Hand-held presses or s that extrude dough, such as cookie dough, are commonplace. The specific objective of many such devices is to extrude dough in a decorative shape spritz cookies). Manual presses typically include a barrel that receives dough and a lever or handle that engages teeth disposed on a rod that is attached to a piston configured to advance in the barrel. When the lever or handle is activated, the rod advances in the barrel and extrudes food material contained in the barrel through an aperture at the lower end of the barrel. Such devices may include interchangeable disc-like dies with aperturized designs that determine the shape of the dough that is dispensed. Although certain elements of manual dough presses are suited for production of French macarons, commonplace manual presses suffer from significant shortcomings as it relates to this application. First, they lack a mechanism to effectively regulate the flow of a flowable viscous batter. Second, they lack components that stabilize or position the press during the extrusion process to ensure complete uniformity of the angle and positioning of batter as it is dispensed. Third, manual presses may be difficult for some users to operate due to the amount of force required to activate the lever or handle when the barrel is filled with a food substance.
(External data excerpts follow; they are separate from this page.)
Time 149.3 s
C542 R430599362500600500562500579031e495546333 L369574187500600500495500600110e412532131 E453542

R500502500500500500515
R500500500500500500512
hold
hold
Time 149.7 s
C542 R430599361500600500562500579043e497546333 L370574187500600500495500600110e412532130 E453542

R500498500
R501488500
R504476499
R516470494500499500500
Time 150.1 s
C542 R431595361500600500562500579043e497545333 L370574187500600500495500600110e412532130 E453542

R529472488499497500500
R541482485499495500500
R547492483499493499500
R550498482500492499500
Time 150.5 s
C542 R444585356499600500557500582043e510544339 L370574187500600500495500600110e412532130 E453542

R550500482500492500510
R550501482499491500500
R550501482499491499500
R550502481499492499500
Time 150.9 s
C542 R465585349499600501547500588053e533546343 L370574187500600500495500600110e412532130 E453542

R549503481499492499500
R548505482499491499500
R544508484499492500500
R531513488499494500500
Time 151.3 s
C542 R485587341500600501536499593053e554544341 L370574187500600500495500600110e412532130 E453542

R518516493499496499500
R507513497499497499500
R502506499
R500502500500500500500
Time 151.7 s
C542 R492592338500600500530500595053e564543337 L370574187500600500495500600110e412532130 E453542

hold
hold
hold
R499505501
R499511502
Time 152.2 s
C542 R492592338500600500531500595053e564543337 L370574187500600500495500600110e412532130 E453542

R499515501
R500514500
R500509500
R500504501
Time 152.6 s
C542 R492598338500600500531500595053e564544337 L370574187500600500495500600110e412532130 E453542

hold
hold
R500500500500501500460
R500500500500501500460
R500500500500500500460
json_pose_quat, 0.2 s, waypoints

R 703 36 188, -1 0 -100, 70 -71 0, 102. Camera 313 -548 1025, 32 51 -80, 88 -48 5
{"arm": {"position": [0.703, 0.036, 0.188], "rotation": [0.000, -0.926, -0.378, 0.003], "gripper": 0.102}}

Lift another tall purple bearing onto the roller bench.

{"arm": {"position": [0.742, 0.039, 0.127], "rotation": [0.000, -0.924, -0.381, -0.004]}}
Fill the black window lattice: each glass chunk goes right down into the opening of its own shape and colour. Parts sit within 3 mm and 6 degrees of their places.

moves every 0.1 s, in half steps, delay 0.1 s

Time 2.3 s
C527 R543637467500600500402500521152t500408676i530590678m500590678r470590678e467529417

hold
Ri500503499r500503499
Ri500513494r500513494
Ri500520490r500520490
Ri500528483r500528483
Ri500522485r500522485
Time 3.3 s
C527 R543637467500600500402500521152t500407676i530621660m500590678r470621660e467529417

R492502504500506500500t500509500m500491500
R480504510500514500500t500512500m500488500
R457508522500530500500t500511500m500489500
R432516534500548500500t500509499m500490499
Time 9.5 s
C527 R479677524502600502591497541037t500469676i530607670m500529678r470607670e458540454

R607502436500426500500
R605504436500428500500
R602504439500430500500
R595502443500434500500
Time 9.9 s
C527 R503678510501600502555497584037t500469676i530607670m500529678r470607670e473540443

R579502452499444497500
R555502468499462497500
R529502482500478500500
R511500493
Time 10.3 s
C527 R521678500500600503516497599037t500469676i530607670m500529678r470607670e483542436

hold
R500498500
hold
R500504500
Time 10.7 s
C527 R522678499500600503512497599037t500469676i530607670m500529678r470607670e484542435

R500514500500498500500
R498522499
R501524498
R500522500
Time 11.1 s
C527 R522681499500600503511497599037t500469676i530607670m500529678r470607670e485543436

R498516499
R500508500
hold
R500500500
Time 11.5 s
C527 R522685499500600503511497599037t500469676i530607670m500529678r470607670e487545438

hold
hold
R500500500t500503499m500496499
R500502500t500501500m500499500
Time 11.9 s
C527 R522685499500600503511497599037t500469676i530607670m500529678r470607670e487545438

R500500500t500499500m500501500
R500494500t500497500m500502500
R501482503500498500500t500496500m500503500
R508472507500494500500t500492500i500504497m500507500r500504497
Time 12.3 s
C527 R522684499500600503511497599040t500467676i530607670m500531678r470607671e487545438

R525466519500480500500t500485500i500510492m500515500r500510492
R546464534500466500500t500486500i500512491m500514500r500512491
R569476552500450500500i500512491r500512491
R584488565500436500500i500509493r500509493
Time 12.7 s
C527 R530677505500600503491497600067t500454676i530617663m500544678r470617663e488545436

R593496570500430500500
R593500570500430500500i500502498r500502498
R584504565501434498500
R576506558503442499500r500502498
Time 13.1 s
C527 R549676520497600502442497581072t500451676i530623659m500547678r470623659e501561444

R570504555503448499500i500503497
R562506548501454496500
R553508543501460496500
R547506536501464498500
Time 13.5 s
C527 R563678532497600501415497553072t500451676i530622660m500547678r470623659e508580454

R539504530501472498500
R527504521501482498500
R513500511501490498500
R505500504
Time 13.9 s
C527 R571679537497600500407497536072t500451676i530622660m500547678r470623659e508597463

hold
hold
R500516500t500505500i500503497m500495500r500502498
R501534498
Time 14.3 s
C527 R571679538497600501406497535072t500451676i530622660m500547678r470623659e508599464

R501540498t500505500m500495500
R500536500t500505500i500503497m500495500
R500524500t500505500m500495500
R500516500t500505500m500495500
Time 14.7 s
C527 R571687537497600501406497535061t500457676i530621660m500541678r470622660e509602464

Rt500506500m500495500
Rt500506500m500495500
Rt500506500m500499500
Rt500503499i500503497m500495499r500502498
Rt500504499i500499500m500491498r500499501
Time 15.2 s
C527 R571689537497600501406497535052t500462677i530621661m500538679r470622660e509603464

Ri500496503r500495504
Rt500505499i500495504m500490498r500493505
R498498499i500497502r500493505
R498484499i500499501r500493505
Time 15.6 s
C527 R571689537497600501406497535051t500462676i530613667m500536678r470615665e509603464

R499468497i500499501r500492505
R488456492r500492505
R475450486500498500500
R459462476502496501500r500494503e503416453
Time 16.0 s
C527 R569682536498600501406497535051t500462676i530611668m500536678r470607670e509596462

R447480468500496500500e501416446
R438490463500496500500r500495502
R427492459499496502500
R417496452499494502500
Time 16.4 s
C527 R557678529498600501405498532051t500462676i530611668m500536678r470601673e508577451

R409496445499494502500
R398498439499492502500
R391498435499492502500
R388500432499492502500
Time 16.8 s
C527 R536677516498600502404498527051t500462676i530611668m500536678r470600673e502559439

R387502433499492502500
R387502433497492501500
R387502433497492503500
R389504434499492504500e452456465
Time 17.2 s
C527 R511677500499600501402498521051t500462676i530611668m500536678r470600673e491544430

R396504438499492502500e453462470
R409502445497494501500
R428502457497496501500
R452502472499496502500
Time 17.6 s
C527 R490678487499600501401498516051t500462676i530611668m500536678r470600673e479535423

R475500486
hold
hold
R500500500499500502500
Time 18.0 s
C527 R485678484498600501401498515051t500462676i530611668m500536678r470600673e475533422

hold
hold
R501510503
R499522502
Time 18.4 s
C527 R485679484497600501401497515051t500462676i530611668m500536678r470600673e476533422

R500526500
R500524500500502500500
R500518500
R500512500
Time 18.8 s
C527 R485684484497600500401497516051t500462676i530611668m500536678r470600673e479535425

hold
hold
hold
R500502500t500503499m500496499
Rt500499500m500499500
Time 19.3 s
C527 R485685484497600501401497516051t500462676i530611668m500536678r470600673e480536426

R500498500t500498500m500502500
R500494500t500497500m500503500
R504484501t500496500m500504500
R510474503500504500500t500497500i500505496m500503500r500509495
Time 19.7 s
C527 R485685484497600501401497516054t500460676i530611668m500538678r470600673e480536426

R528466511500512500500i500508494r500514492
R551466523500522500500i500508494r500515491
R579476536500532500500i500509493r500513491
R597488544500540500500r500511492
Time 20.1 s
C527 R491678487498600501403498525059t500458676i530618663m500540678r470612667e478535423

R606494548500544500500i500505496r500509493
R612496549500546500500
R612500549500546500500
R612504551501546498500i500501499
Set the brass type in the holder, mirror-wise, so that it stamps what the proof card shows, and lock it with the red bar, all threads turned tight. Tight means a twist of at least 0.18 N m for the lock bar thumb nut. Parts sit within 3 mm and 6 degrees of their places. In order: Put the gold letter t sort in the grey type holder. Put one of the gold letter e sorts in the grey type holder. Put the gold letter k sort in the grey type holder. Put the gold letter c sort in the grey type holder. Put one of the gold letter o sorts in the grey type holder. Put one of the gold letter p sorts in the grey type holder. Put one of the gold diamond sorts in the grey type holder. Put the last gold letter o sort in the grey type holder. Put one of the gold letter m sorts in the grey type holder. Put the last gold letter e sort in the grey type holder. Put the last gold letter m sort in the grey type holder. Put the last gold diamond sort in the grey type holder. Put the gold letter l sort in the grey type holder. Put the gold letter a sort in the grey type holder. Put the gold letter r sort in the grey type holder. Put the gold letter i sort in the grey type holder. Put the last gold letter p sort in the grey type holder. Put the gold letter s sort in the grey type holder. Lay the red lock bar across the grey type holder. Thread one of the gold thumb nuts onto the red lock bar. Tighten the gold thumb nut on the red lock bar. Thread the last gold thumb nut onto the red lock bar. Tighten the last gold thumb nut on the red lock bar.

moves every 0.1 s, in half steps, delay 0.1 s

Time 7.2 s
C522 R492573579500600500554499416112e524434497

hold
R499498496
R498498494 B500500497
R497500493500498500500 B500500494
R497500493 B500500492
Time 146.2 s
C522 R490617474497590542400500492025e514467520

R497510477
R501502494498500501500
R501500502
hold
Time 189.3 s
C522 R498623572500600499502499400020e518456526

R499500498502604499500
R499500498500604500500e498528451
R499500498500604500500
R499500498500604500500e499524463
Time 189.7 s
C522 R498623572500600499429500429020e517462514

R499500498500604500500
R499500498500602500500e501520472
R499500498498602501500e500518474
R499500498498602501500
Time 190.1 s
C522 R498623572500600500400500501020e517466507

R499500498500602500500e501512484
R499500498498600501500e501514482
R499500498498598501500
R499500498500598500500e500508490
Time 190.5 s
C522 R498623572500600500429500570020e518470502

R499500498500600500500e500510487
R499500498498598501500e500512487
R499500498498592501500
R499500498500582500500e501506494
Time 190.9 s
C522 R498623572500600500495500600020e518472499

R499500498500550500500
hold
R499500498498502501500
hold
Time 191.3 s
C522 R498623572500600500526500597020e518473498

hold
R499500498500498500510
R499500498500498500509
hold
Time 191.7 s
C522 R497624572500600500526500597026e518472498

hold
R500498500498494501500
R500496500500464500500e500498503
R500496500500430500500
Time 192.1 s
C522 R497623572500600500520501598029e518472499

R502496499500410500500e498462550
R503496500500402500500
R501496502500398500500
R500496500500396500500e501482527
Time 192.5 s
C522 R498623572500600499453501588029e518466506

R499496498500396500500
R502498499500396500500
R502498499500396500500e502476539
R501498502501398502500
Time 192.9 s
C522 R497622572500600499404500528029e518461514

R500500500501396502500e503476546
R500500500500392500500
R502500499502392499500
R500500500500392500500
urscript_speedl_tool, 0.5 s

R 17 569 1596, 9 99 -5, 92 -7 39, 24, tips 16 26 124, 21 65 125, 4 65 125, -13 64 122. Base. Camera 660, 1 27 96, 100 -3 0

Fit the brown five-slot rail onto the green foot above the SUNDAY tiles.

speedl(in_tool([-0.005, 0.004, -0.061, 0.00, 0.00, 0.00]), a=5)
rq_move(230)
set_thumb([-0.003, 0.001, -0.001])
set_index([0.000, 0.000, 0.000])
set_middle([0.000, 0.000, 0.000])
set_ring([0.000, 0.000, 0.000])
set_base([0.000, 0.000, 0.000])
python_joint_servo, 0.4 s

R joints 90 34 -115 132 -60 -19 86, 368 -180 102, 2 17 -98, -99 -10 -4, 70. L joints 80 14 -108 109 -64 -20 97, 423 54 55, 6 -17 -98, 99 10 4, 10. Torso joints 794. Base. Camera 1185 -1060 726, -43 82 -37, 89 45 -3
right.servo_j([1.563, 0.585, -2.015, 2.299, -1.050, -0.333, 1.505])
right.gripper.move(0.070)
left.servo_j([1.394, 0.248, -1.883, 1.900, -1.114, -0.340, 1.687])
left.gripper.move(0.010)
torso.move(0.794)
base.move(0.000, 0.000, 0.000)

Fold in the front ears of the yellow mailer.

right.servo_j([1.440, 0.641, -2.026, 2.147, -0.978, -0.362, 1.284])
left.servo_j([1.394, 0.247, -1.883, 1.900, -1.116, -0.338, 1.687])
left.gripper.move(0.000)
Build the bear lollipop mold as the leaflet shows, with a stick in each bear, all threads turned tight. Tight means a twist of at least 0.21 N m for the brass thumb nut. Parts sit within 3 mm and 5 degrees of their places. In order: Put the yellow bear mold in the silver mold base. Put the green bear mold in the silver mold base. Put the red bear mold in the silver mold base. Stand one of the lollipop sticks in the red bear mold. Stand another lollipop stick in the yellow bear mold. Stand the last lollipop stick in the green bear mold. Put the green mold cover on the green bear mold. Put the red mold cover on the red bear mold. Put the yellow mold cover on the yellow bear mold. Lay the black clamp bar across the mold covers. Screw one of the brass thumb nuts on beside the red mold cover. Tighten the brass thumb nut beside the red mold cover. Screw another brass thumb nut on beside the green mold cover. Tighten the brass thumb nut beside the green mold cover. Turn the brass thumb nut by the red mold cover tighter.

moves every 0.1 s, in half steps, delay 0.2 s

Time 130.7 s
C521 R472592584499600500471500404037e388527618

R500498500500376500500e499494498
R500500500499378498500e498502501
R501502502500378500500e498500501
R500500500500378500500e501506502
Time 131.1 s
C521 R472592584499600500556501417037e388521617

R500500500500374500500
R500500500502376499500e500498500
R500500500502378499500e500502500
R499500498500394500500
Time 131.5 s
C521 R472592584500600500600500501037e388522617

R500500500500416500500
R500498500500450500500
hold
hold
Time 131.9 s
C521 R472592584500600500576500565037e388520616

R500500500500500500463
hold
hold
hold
Furthermore, because the amount of force required to operate the press is proportional to the quantity of dough contained in the barrel, the feasible size of a manual press's barrel is delimited by the amount of force the average user can exert.

Battery-operated presses or guns that extrude dough are also known in the art. Like manual dough presses, battery-operated dough presses are designed to extrude dough, often in decorative shapes, but their operation requires exertion of less force than manual presses. Like the manual presses described above, however, battery-operated dough presses are not adapted to or suitable for use with the viscous flowable batter used to produce pastries such as French macarons because such presses lack components that stabilize and position the press to ensure uniformity of the angle and positioning of batter as it is dispensed and because such devices lack means to effectively regulate the flow of a viscous batter.

is therefore an object of the invention to provide a hand-held batter dispenser that alleviates or eliminates the aforementioned problems as they relates to the home user's production of pastries made from flowable viscous batter, such as French macarons. It is a specific object of the invention to provide a batter dispenser that is easy to use and minimizes batter spillage and waste. It is also the object of the invention to reduce variability in the dispensing process and to allow the user to easily produce uniformly sized and shaped pastries. It is another object of the invention to serve as a guide for efficient and consistent spacing of pastry batter on the baking surface. It is also an object of the invention to allow the user to adjust the size of pastry produced as desired. Furthermore, it is another object of the invention to provide a device that is compact and easy to store.

BRIEF SUMMARY OF THE INVENTION

The present invention relates to an apparatus for dispensing a flowable viscous food substance such as pastry batter. The apparatus is formed from a housing, a barrel removably connected to the housing, a piston that is slidably positioned within the barrel and a piston rod with external threads over a portion of its length that is connected to the piston. The interior wall of the barrel contains vertical threads that correspond with notches in the piston. This configuration prevents the piston from rotating within the barrel.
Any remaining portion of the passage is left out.